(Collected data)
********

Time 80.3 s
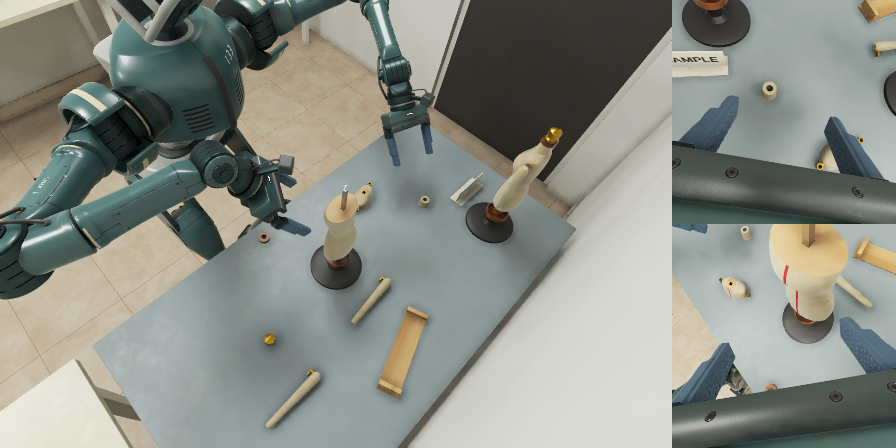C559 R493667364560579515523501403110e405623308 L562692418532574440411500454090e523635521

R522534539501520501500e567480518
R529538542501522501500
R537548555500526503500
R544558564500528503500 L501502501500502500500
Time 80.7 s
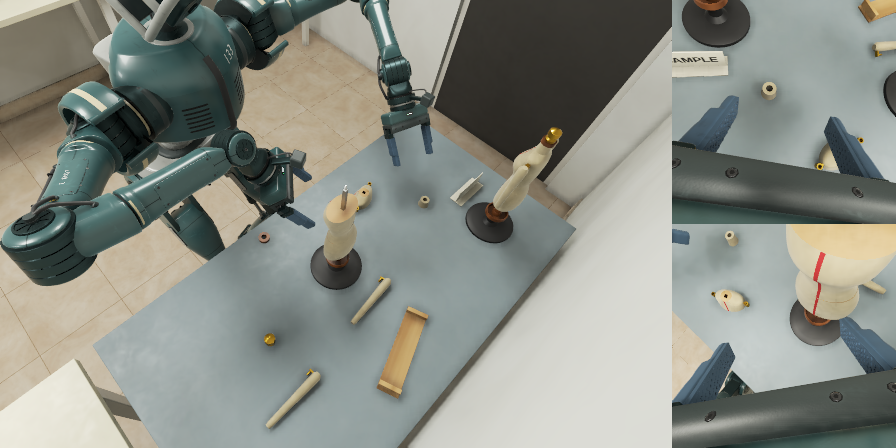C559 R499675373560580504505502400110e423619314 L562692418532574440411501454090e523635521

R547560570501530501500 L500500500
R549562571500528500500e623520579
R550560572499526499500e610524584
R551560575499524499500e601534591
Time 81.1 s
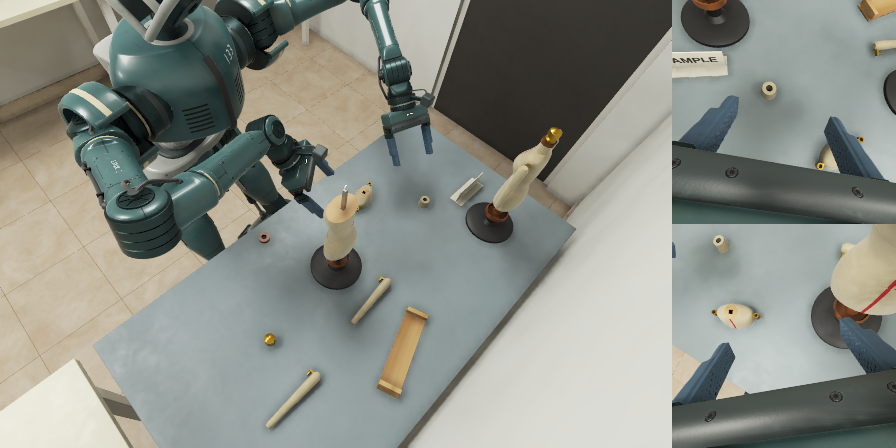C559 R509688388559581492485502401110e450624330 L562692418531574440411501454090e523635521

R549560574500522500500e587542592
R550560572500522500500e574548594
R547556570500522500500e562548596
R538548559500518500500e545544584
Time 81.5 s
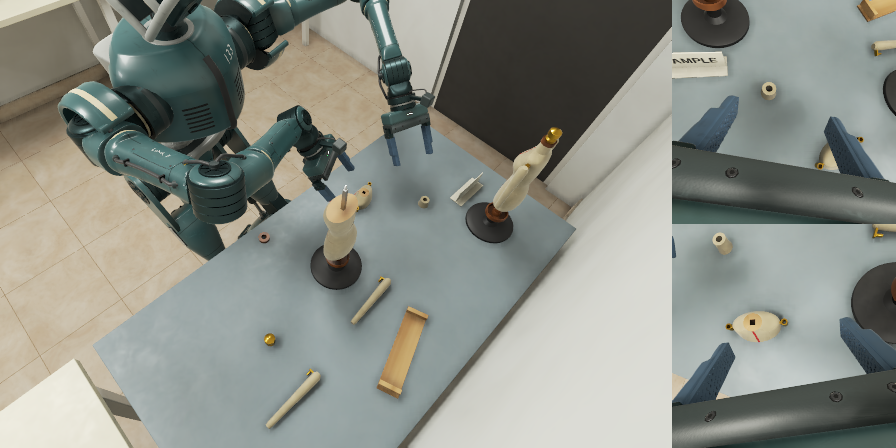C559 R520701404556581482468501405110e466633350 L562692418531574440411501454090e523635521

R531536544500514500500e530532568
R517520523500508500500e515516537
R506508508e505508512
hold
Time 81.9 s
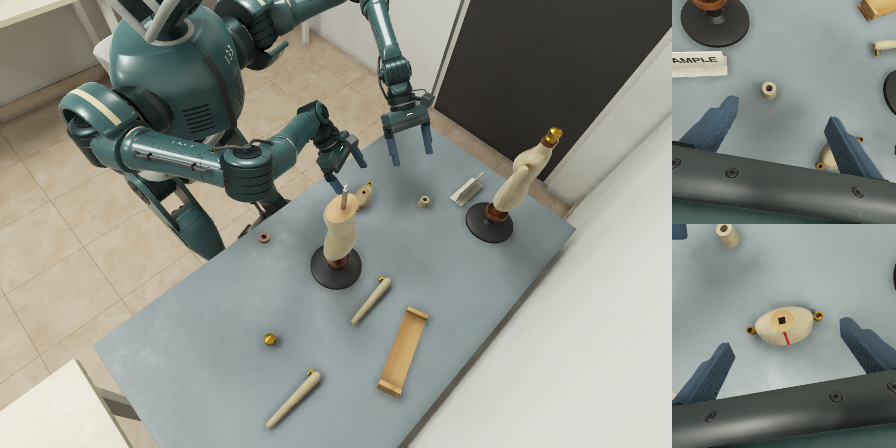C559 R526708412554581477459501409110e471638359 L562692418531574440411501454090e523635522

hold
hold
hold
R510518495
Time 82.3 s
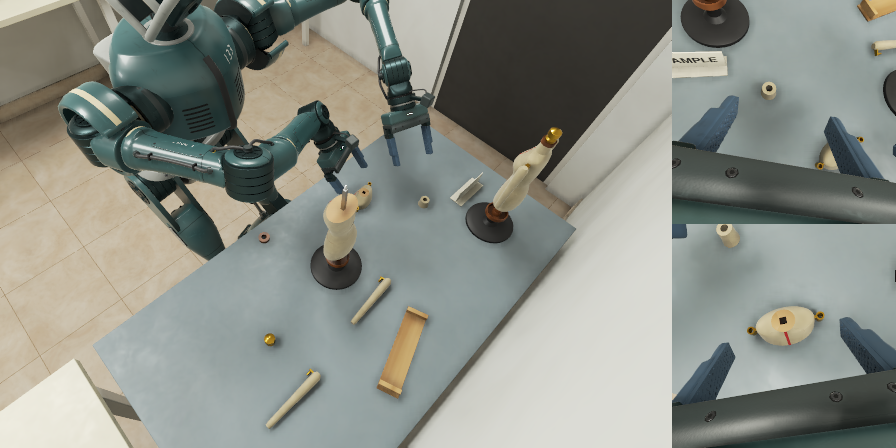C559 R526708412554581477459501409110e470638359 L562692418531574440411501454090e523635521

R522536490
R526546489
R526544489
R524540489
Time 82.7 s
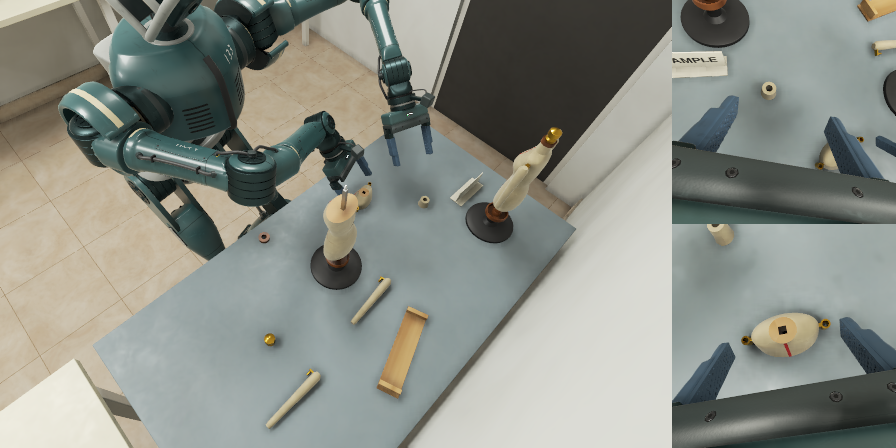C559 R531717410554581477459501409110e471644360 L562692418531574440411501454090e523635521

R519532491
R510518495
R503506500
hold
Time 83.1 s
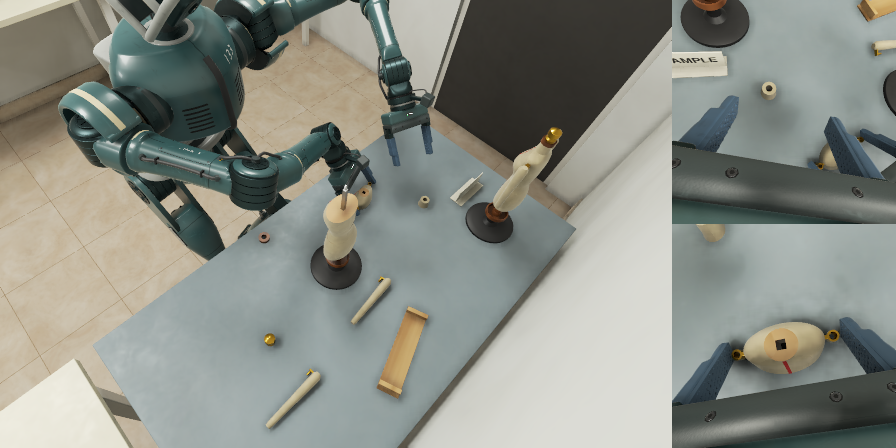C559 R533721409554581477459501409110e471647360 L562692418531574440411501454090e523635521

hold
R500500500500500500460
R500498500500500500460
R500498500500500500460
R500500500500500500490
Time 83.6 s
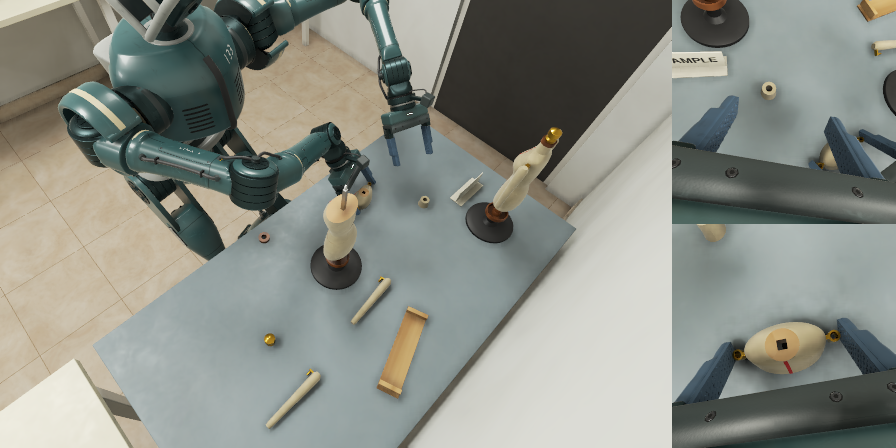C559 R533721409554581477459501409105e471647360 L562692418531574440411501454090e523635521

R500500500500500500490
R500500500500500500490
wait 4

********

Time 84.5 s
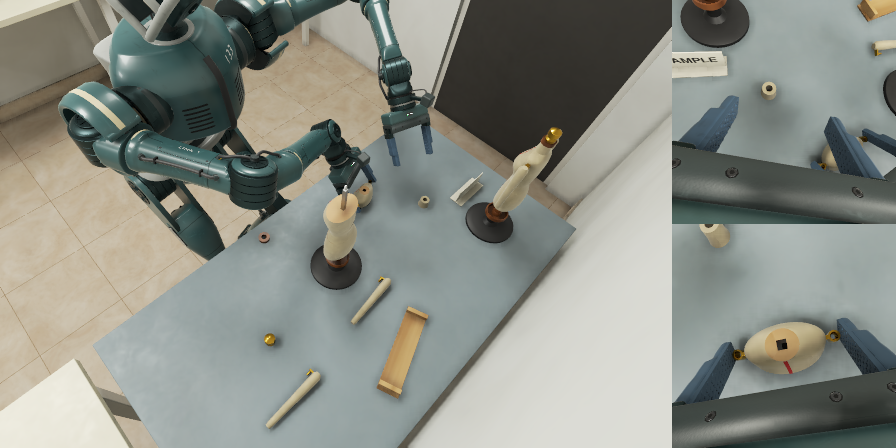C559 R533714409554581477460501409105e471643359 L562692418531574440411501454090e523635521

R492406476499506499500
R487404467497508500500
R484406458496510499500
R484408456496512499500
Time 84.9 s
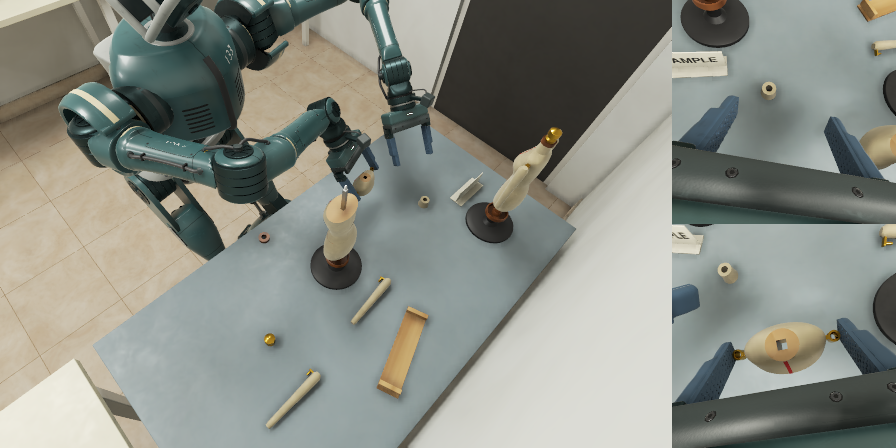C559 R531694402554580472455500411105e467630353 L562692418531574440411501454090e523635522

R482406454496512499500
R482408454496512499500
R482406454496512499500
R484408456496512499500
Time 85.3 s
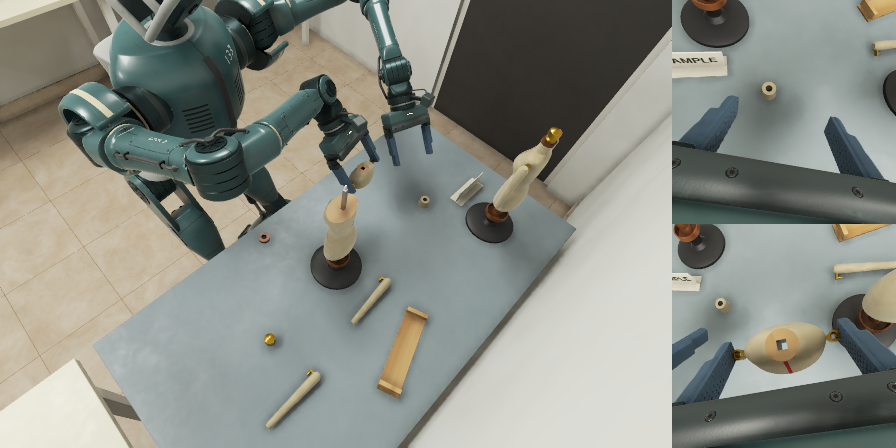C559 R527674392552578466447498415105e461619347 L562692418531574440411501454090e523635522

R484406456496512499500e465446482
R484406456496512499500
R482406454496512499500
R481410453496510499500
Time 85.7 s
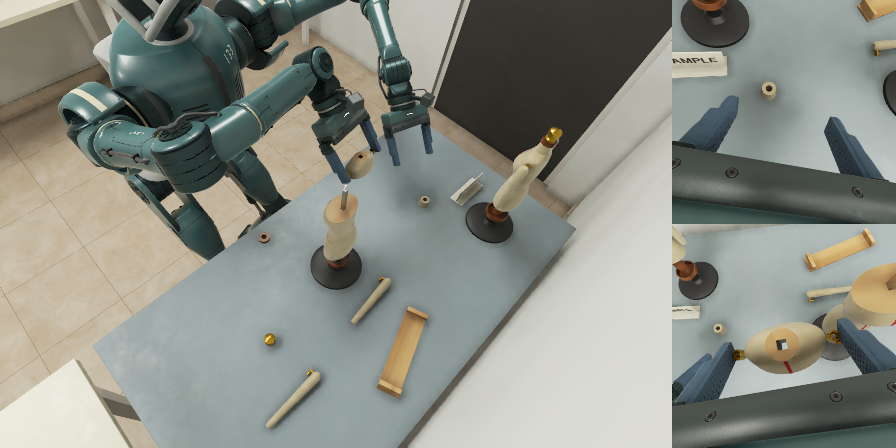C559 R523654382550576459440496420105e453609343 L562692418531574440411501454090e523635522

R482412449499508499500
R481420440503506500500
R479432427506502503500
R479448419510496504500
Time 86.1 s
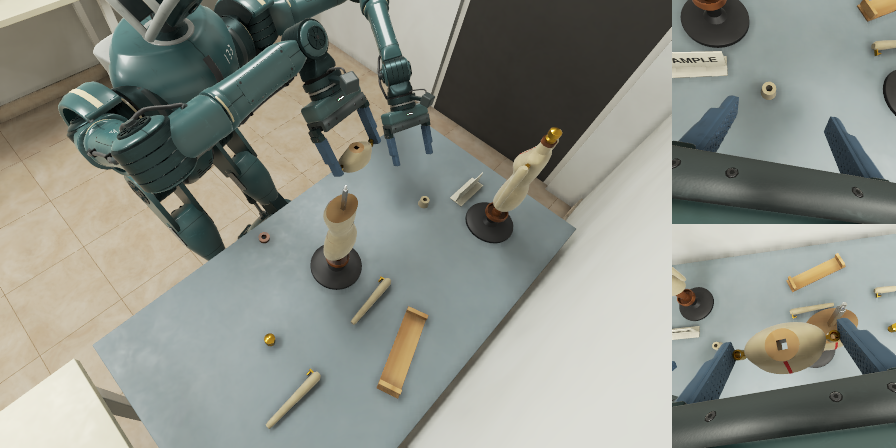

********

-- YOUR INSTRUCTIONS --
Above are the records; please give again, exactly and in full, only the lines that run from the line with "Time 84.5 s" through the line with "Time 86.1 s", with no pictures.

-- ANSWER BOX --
Time 84.5 s
C559 R533714409554581477460501409105e471643359 L562692418531574440411501454090e523635521

R492406476499506499500
R487404467497508500500
R484406458496510499500
R484408456496512499500
Time 84.9 s
C559 R531694402554580472455500411105e467630353 L562692418531574440411501454090e523635522

R482406454496512499500
R482408454496512499500
R482406454496512499500
R484408456496512499500
Time 85.3 s
C559 R527674392552578466447498415105e461619347 L562692418531574440411501454090e523635522

R484406456496512499500e465446482
R484406456496512499500
R482406454496512499500
R481410453496510499500
Time 85.7 s
C559 R523654382550576459440496420105e453609343 L562692418531574440411501454090e523635522

R482412449499508499500
R481420440503506500500
R479432427506502503500
R479448419510496504500
Time 86.1 s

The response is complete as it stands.